After sensing “greed” across crypto in late March, the Crypto Fear & Greed Index is now firmly back in “fear” territory.

An analogue of the traditional market Fear & Greed Index, the metric has thrown away half of its normalized score in under two weeks as cold feet return to traders.

On April 11, Crypto Fear & Greed measured 32/100, while its traditional market counterpart was higher at 46/100, defined as “neutral.”

Deserved or not, Van de Poppe, meanwhile, reminded readers not to act based on sentimental signals.

“Everyone was super bullish on the markets, but now the markets are starting to recover and the fear is taking over,” he said. summarized.

“The feeling is not a good indicator of how you should normally act.”

Crypto Fear & Greed Index (screenshot). Source:

Basics preserve faith

A glimmer of hope comes from a well-known source this week. For all the price reductions, Bitcoin’s network problems are due to fall by only 0.4% over the next few days.

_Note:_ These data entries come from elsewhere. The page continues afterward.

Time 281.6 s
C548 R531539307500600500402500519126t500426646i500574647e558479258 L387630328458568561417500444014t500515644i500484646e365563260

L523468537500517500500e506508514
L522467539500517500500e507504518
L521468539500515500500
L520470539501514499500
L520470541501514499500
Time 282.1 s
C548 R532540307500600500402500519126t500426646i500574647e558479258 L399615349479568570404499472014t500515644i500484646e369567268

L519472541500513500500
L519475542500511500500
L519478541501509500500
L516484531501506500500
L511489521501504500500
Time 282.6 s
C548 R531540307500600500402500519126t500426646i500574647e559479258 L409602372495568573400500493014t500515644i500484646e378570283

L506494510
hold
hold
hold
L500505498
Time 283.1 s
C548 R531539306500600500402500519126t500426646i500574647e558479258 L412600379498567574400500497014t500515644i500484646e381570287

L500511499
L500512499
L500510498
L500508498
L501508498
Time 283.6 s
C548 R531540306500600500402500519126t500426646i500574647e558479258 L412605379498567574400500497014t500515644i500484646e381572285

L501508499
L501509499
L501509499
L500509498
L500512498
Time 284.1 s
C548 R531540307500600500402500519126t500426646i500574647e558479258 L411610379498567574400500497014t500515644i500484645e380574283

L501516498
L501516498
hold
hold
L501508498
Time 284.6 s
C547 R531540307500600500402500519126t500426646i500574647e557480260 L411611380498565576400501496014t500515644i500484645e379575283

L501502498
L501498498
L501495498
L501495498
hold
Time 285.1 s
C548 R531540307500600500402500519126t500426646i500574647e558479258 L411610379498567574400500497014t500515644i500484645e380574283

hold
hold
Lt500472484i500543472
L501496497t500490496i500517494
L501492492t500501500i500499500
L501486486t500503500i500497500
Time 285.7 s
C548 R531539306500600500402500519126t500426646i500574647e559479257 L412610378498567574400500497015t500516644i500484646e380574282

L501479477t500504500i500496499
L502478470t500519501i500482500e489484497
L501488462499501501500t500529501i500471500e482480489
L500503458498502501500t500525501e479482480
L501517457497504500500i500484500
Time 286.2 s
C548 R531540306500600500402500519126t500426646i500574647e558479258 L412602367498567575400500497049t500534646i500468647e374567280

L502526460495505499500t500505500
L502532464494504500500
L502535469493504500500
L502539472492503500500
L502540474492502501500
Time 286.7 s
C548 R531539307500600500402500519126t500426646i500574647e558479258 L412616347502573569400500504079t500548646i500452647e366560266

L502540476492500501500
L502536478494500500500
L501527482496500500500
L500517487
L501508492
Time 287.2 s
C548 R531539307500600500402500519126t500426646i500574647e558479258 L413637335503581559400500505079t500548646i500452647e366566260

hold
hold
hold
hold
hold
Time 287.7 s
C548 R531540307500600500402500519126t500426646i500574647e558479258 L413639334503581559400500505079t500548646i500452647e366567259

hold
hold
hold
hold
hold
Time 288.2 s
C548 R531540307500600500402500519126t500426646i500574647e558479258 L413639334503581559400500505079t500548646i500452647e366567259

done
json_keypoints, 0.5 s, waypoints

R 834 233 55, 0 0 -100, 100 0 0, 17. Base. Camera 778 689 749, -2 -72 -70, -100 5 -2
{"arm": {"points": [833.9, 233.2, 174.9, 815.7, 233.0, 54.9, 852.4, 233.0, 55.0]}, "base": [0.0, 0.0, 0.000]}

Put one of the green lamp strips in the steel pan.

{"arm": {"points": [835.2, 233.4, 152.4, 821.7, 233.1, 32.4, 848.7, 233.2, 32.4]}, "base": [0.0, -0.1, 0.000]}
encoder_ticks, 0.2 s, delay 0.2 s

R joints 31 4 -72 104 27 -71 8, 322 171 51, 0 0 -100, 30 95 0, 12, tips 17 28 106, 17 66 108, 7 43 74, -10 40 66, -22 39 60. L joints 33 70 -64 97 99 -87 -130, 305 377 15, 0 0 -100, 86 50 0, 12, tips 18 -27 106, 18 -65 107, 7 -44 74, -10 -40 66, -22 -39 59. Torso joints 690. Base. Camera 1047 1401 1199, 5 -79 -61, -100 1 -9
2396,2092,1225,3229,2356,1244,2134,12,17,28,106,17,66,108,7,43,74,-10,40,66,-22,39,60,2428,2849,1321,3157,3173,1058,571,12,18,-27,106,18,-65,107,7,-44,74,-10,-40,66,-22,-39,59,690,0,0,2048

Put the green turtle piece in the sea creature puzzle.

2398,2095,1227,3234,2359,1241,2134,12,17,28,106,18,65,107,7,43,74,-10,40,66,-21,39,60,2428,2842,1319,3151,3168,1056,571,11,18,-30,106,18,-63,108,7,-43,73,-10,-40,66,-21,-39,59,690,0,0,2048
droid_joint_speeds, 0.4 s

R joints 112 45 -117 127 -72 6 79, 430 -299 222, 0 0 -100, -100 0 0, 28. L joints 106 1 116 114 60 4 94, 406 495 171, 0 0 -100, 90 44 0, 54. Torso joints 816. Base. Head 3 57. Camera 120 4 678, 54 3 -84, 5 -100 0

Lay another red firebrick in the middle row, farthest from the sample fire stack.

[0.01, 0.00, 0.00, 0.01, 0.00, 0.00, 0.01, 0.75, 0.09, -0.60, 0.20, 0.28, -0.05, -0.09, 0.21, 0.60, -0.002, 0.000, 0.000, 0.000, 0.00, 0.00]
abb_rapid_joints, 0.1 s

Related: Top 5 cryptocurrencies to see this week: BTC, NEAR, FTT, ETC, XMR

Probably the most important aspect of the Bitcoin network’s self-maintenance paradigm, the difficulty will adjust downward from all-time highs to reflect changes in mine composition.

The small size of the adjustment suggests that miners remain affordable at current levels and are not struggling despite last week’s 10% BTC / USD dip.

Bitcoin difficulty 7-day average chart. Source: Blockchain

Additional data supports the argument that hash rate estimates from the monitoring resource MiningPoolStats also linger at record high levels.

As Cointelegraph recently reported, mining continues to attract major investment, including from Blockstream, which last week announced a solar-powered farm that would generate 30 petahashes per year. second in hash rate when operational.

Bitcoin estimated hash rate chart (screenshot). Source: MiningPoolStats

The views and opinions expressed here are solely those of the author and do not necessarily reflect the views of Every investment and trading move involves risk, you should do your own research when making a decision.